Burying the Hatchet (or At Least Trying To)
In cases in which children are involved, maintaining a decent relationship with an estranged spouse or co-parent is preferable to the alternative. Inevitably, down the road, the two parties will be sitting in the same bleachers at sporting events, in the same auditorium for graduations, and on the same side of the aisle for weddings.
Pete Wyckoff, a real estate attorney here in Summerville, South Carolina, is fond of recalling his days years ago practicing family law, and once told me that he would ask male clients whether they wanted “to be that dad who was invited to barbecues and graduations and got to walk their daughter down the aisle,” or whether they wanted to be “that jerk who isn’t welcome anymore.”
I have a different way of explaining things–perhaps gleaned from myself being that child of divorce sometimes feeling as though I was left in the middle–and I believe that it applies equally to both men and women engaged in domestic litigation: During a divorce involving children and even after those proceedings reach fruition, the two now-separated co-parents have two available relationships between them — a business relationship and a personal relationship.
The business relationship is a partnership: those two now-separated co-parents are business partners, their “product” or “widget” is their child or children, and they must do everything possible to maintain enough of a businesslike relationship to produce the best possible “widget” in spite of the changed circumstances. That means that the two of them should ideally be able to be in the room together, and should ideally be capable of working well enough together to make those difficult and important health, educational and extracurricular decisions that shape and prepare every child to be a healthy, prosperous and–at the very least–a self-sustainable adult.
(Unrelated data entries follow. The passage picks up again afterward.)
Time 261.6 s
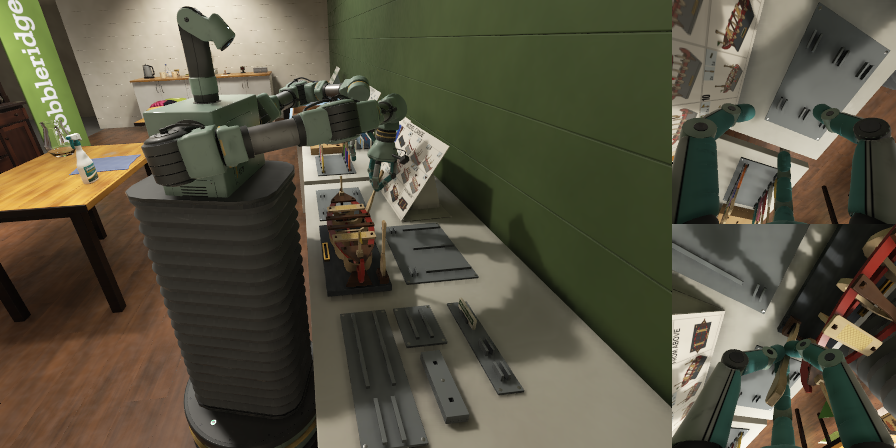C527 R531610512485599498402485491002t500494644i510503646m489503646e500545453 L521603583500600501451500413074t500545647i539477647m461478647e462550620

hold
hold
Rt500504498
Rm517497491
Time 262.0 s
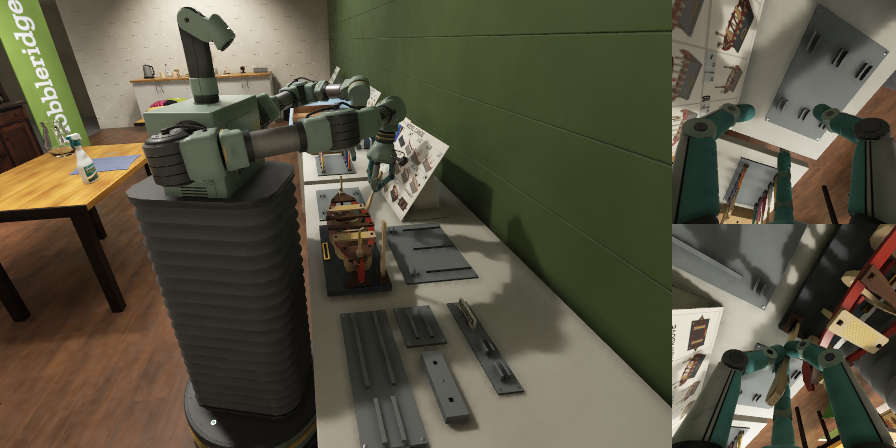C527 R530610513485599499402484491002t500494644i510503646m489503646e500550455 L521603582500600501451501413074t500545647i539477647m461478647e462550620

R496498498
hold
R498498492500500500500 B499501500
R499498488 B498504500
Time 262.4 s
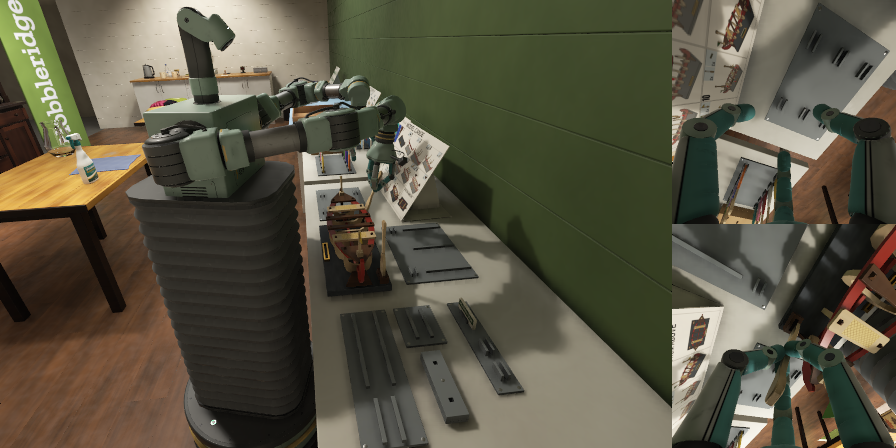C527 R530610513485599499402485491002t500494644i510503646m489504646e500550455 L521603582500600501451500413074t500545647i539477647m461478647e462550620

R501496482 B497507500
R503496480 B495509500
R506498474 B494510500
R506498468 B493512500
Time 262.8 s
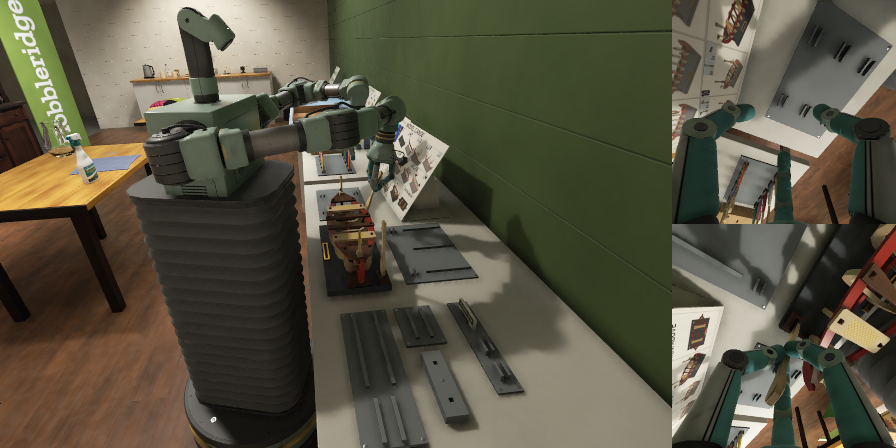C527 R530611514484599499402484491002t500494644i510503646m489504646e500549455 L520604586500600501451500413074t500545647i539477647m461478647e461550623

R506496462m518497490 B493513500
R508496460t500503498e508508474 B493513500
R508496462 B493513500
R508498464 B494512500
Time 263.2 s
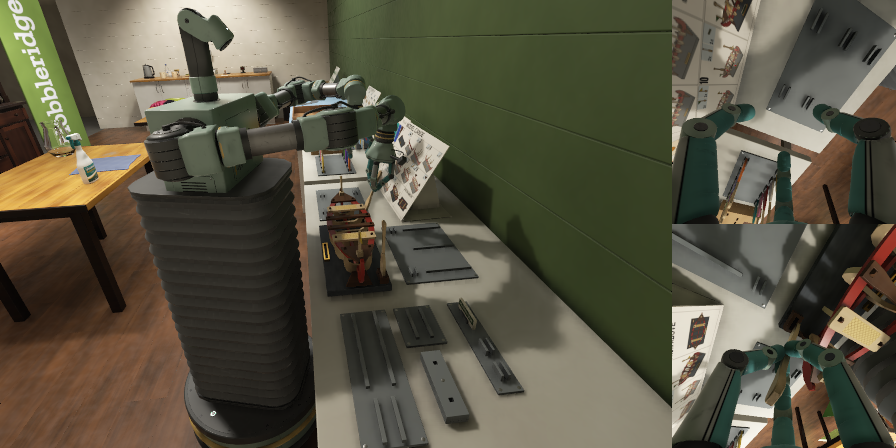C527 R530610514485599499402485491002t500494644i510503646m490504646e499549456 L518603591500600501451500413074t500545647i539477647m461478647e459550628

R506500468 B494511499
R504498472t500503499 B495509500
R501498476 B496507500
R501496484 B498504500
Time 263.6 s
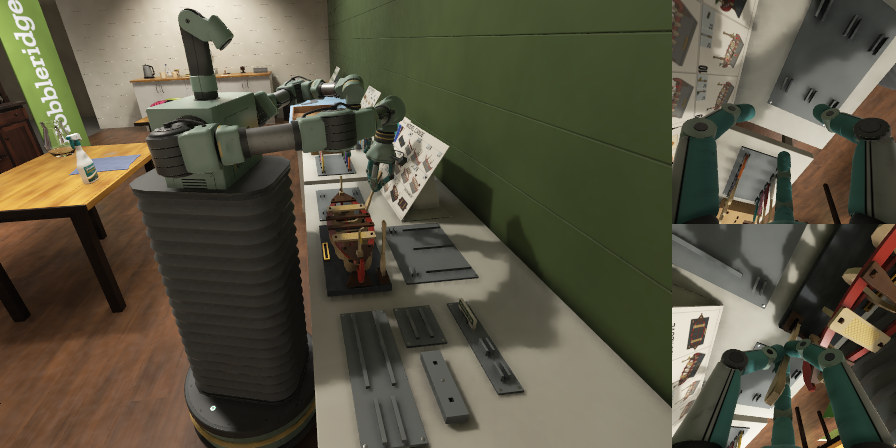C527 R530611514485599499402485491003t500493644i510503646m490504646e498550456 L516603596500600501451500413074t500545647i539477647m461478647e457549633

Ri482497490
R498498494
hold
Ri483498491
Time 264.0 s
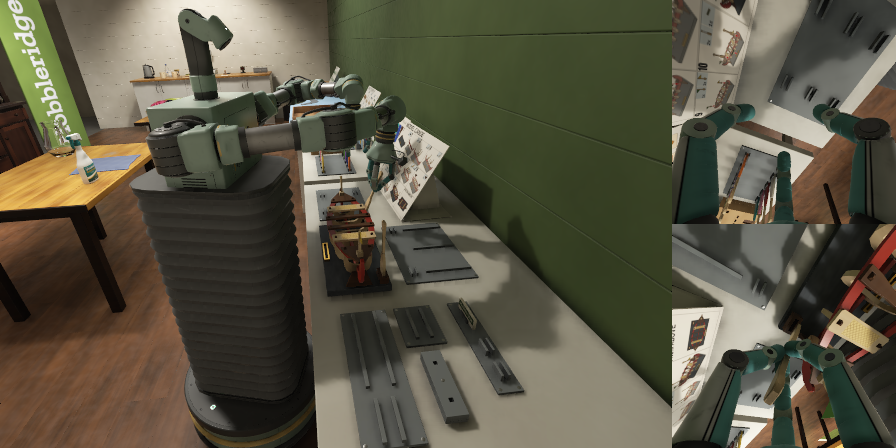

Some co-parents are better prepared for that than others.
Some are just collectively incapable of working with one another, and every spark of conflict becomes an absolute conflagration. Those parents require structure, generally in the form of a Court Order or agreement that sets out guidelines for visitation, conduct, restraints and everything in between that are specific enough to eliminate natural pinch-points that could lead to sparks, but is not so specific that one party or the other will be in violation of that Order or agreement on a given day.
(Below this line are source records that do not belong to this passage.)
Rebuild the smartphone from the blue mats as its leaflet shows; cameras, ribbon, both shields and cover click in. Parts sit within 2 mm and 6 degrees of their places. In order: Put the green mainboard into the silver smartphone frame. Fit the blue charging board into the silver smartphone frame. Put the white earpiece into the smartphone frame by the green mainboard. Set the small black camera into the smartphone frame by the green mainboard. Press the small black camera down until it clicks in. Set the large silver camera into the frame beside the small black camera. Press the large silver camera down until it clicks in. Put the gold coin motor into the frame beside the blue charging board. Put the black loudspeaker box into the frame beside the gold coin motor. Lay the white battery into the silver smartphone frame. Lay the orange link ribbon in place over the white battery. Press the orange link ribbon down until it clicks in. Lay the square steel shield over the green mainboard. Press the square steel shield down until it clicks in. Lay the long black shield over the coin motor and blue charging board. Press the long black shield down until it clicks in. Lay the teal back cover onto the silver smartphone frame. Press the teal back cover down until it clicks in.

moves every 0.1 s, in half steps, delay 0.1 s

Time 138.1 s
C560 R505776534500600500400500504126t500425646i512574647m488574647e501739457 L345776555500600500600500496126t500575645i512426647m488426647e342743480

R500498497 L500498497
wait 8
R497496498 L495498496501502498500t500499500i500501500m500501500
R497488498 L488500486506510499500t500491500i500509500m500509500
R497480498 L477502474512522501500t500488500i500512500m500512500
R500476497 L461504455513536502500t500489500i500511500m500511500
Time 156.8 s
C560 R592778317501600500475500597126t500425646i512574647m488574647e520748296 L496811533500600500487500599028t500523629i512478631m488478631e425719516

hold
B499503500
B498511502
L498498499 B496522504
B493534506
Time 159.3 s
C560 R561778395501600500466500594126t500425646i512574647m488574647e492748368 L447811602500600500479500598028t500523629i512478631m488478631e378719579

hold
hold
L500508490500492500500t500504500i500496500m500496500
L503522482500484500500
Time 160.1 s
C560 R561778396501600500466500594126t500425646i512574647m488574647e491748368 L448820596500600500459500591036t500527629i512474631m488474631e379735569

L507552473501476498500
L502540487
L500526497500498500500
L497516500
Others are just predisposed toward obstructionism, and require strict judicial incentive to work well enough with their counterpart to ensure the manufacture of worthwhile widgets. That incentive can be provided by a finding of contempt of court following an enforcement action brought about after the repeated–or even singular–intentional violation of a prior Court Order or court-ratified agreement. Having fines, fees, sanctions and jail time on the table goes a long way to ensuring that the troublesome parent behaves him- or herself at the next Little League game.
The personal relationship, the second of those two relationships available to co-parents during or after domestic proceedings, is something that can come along down the road, if necessary. That’s the interpersonal relationship that goes above and beyond the bare minimum required by the business relationship; it could involve shared birthday parties, car pools, family events, and the like.
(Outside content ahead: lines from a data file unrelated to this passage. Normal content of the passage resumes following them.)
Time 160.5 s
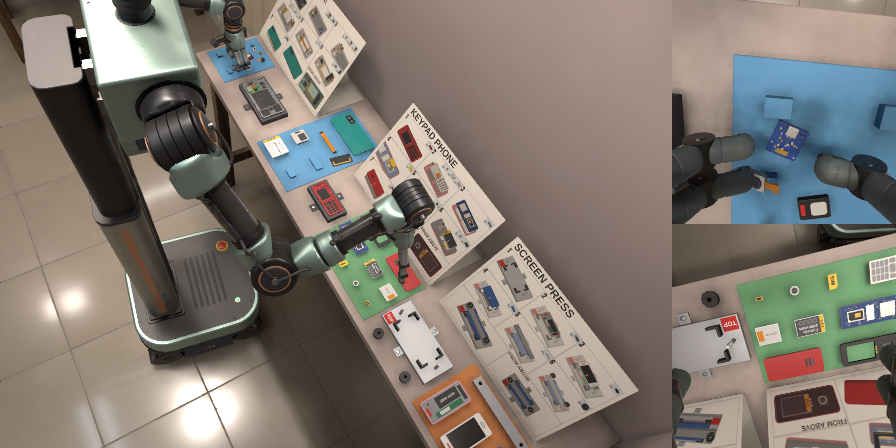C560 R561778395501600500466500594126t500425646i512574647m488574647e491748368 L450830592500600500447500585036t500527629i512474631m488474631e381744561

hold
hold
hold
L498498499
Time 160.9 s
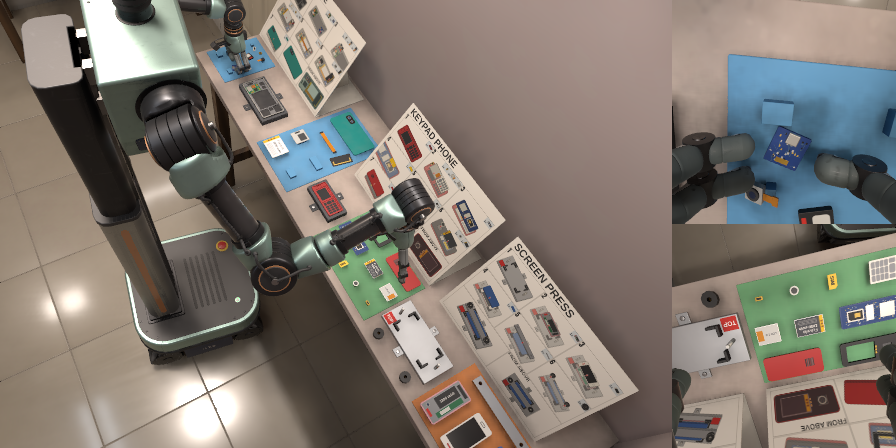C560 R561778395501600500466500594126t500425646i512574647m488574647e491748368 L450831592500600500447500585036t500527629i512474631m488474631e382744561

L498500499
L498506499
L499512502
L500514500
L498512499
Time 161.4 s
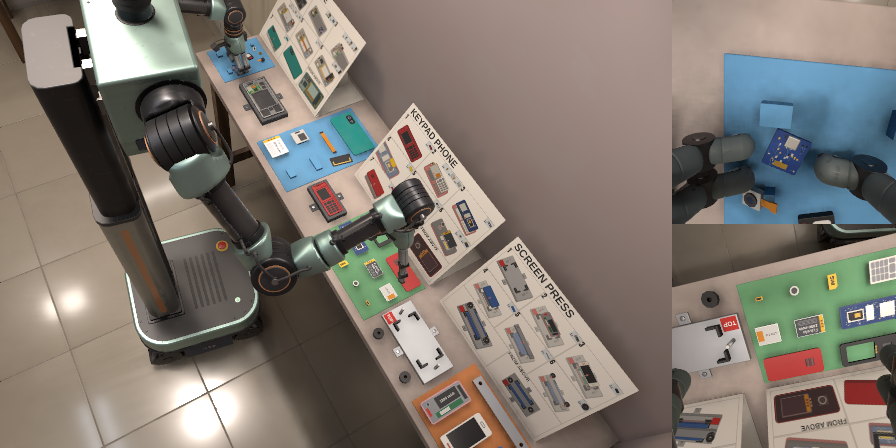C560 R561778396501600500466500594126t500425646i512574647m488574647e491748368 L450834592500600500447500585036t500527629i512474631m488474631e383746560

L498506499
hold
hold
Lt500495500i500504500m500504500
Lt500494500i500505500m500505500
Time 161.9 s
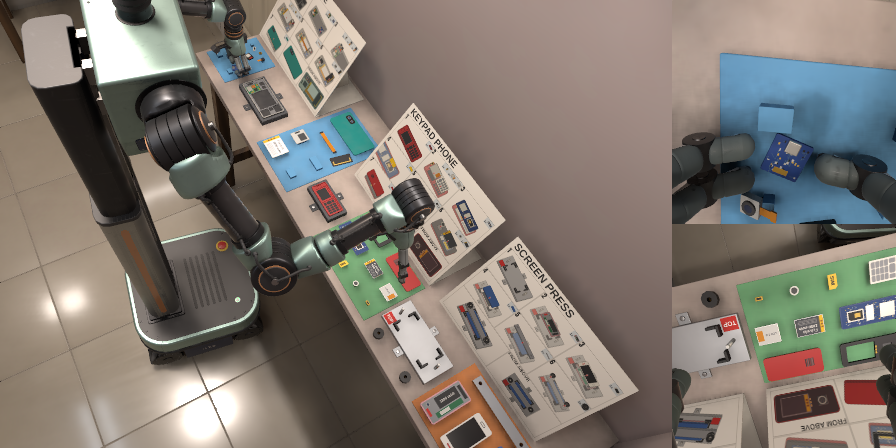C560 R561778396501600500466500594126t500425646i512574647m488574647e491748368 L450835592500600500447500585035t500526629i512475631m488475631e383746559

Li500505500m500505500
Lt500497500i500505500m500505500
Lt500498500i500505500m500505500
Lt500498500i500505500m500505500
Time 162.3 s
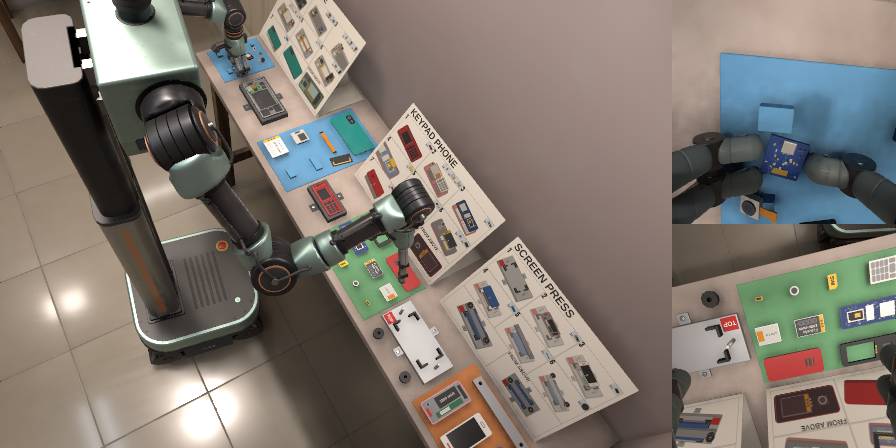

From personal experience, I can tell you that personal relationships do not always come about. From professional experience, however, I can tell you that they certainly sometimes do. There is nothing better than seeing people who have survived contentious litigation working extremely well to establish a good personal relationship for the sake of their child.
Staying On the Good Side of Anyone Who Matters
Sometimes, however, the complete degradation of a relationship between parents or spouses is utterly unavoidable. Sometimes, those spouses and parents have their attorneys on speed dial for years and practically obsess about edging out their counterpart whenever the opportunity to grab an advantage presents itself.
Whether involved in litigation anticipated to be ongoing long after that Final Hearing, or whether involved in litigation expected to end with a final determination of matters of custody, visitation and such, it is always essential to maintain solid personal relationships with anyone and everyone relevant to your particular case.
While brown-nosing is never good, often reeks of ulterior motives, and can certainly backfire, it is nonetheless absolutely essential to maintain the best possible relationship with any and all teachers, caregivers, coaches, counselors and others who see the child or children on a regular enough basis to have a sense of how that child is feeling, and whether or not something is wrong. Request a parent-teacher conference. Stay late after that soccer game to speak with the coach. Do whatever is necessary to provide that person with the impression that the best interests of the child are perpetually at the forefront of mind, and that the respective lives of parent and child are prioritized properly.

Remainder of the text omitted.